Personal information
- Born: 15 October 1934 Zurich, Switzerland
- Died: 12 May 2001 (aged 66) Zurich, Switzerland

Team information
- Discipline: Track
- Role: Rider

Professional teams
- 1955–1957: Allegro
- 1958–1960: Mondia
- 1961–1966: Ignis
- 1967–1969: Zimba
- 1970: G.B.C.–Zimba
- 1971–1972: Biofin

= Fritz Pfenninger =

Swiss cyclist (1934–2001)

Fritz Pfenninger (15 October 1934 – 12 May 2001) was a Swiss cyclist.
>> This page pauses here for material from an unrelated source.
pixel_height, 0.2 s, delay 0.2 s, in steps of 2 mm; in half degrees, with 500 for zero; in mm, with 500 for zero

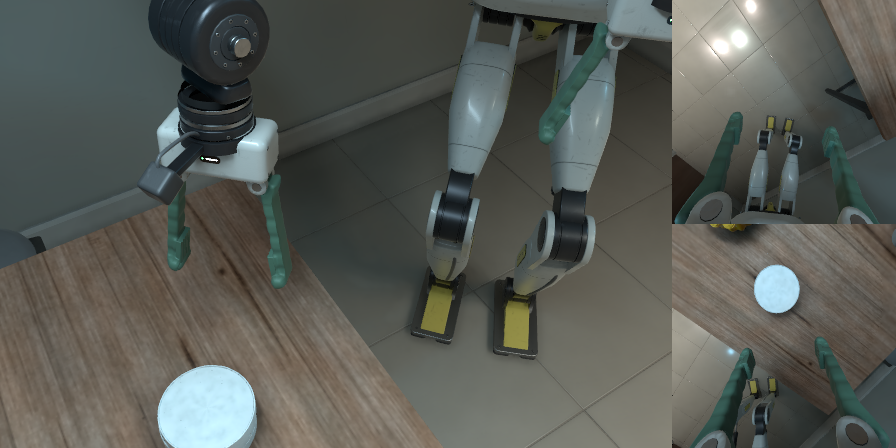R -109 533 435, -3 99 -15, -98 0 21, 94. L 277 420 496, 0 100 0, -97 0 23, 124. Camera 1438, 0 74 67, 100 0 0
He was a specialist in six-day racing, winning a total of 33 events between 1956 and 1970, including 19 with Peter Post.

== Track honours ==
=== Six-day racing ===
- 1956 : Aarhus (with Oscar Plattner)
- 1957 : Copenhagen (with Jean Roth)
- 1958 : Münster, Zurich (with Jean Roth)
- 1960 : Münster (with Hans Junkermann)
- 1961 : Berlin, Frankfurt (with Klaus Bugdahl)
- 1962 : Essen, Frankfurt, Zurich (with Klaus Bugdahl)
- 1963 : Cologne, Zurich, Brussels (with Peter Post)
- 1964 : Dortmund (with Rudi Altig), Anvers (with Noël Foré and Peter Post), Berlin, Brussels, Zurich (with Peter Post)
- 1965 : Berlin, Dortmund, Zurich (with Peter Post)
- 1966 : Essen, Ghent, Amsterdam (with Peter Post), Anvers (with Jan Janssen and Peter Post), Quebec (with Sigi Renz)
- 1967 : Bremen, Essen, Frankfurt (with Peter Post), Anvers (with Jan Janssen and Peter Post)
- 1968 : Montreal (with Louis Pfenninger), Zurich (with Klaus Bugdahl)
- 1970 : Zurich (with Peter Post and Erich Spahn)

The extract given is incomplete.